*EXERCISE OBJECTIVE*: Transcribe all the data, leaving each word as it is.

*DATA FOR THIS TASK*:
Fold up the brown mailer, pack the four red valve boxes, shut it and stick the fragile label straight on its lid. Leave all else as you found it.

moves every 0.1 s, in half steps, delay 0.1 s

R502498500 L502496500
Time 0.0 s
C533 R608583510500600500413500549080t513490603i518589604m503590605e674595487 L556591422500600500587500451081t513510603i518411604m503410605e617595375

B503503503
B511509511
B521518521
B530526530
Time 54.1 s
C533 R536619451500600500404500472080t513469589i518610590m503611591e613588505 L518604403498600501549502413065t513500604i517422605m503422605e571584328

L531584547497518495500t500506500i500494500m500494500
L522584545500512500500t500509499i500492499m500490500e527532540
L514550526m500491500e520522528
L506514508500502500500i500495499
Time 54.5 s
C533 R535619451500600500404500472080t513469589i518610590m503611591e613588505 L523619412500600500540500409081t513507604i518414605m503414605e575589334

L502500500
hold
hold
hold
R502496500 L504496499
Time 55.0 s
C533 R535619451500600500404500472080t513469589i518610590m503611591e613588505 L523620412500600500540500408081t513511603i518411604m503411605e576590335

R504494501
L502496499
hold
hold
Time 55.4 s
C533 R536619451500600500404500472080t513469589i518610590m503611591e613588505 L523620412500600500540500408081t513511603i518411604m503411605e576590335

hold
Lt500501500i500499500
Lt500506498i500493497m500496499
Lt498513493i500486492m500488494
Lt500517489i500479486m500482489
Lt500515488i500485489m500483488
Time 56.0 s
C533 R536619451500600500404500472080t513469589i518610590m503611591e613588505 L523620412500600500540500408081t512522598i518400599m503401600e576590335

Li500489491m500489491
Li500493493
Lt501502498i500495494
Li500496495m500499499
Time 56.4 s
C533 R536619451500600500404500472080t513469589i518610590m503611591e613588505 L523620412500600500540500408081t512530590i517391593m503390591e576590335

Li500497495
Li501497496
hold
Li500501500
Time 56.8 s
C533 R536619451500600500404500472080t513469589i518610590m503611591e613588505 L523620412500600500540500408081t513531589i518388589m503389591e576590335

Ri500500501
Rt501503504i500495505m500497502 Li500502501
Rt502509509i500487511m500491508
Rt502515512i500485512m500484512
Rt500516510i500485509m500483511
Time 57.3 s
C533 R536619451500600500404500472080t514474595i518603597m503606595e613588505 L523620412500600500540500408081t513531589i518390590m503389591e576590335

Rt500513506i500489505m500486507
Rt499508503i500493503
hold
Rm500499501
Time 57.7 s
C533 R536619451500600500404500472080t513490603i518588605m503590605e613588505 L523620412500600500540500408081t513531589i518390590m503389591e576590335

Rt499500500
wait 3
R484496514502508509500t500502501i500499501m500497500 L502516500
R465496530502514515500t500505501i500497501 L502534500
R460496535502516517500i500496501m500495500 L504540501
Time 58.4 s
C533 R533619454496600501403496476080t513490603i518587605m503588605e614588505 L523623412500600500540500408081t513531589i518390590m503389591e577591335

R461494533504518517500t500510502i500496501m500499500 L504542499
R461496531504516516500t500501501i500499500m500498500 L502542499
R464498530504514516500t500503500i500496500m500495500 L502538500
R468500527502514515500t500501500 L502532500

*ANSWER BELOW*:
Fold up the brown mailer, pack the four red valve boxes, shut it and stick the fragile label straight on its lid. Leave all else as you found it.

moves every 0.1 s, in half steps, delay 0.1 s

R502498500 L502496500
Time 0.0 s
C533 R608583510500600500413500549080t513490603i518589604m503590605e674595487 L556591422500600500587500451081t513510603i518411604m503410605e617595375

B503503503
B511509511
B521518521
B530526530
Time 54.1 s
C533 R536619451500600500404500472080t513469589i518610590m503611591e613588505 L518604403498600501549502413065t513500604i517422605m503422605e571584328

L531584547497518495500t500506500i500494500m500494500
L522584545500512500500t500509499i500492499m500490500e527532540
L514550526m500491500e520522528
L506514508500502500500i500495499
Time 54.5 s
C533 R535619451500600500404500472080t513469589i518610590m503611591e613588505 L523619412500600500540500409081t513507604i518414605m503414605e575589334

L502500500
hold
hold
hold
R502496500 L504496499
Time 55.0 s
C533 R535619451500600500404500472080t513469589i518610590m503611591e613588505 L523620412500600500540500408081t513511603i518411604m503411605e576590335

R504494501
L502496499
hold
hold
Time 55.4 s
C533 R536619451500600500404500472080t513469589i518610590m503611591e613588505 L523620412500600500540500408081t513511603i518411604m503411605e576590335

hold
Lt500501500i500499500
Lt500506498i500493497m500496499
Lt498513493i500486492m500488494
Lt500517489i500479486m500482489
Lt500515488i500485489m500483488
Time 56.0 s
C533 R536619451500600500404500472080t513469589i518610590m503611591e613588505 L523620412500600500540500408081t512522598i518400599m503401600e576590335

Li500489491m500489491
Li500493493
Lt501502498i500495494
Li500496495m500499499
Time 56.4 s
C533 R536619451500600500404500472080t513469589i518610590m503611591e613588505 L523620412500600500540500408081t512530590i517391593m503390591e576590335

Li500497495
Li501497496
hold
Li500501500
Time 56.8 s
C533 R536619451500600500404500472080t513469589i518610590m503611591e613588505 L523620412500600500540500408081t513531589i518388589m503389591e576590335

Ri500500501
Rt501503504i500495505m500497502 Li500502501
Rt502509509i500487511m500491508
Rt502515512i500485512m500484512
Rt500516510i500485509m500483511
Time 57.3 s
C533 R536619451500600500404500472080t514474595i518603597m503606595e613588505 L523620412500600500540500408081t513531589i518390590m503389591e576590335

Rt500513506i500489505m500486507
Rt499508503i500493503
hold
Rm500499501
Time 57.7 s
C533 R536619451500600500404500472080t513490603i518588605m503590605e613588505 L523620412500600500540500408081t513531589i518390590m503389591e576590335

Rt499500500
wait 3
R484496514502508509500t500502501i500499501m500497500 L502516500
R465496530502514515500t500505501i500497501 L502534500
R460496535502516517500i500496501m500495500 L504540501
Time 58.4 s
C533 R533619454496600501403496476080t513490603i518587605m503588605e614588505 L523623412500600500540500408081t513531589i518390590m503389591e577591335

R461494533504518517500t500510502i500496501m500499500 L504542499
R461496531504516516500t500501501i500499500m500498500 L502542499
R464498530504514516500t500503500i500496500m500495500 L502538500
R468500527502514515500t500501500 L502532500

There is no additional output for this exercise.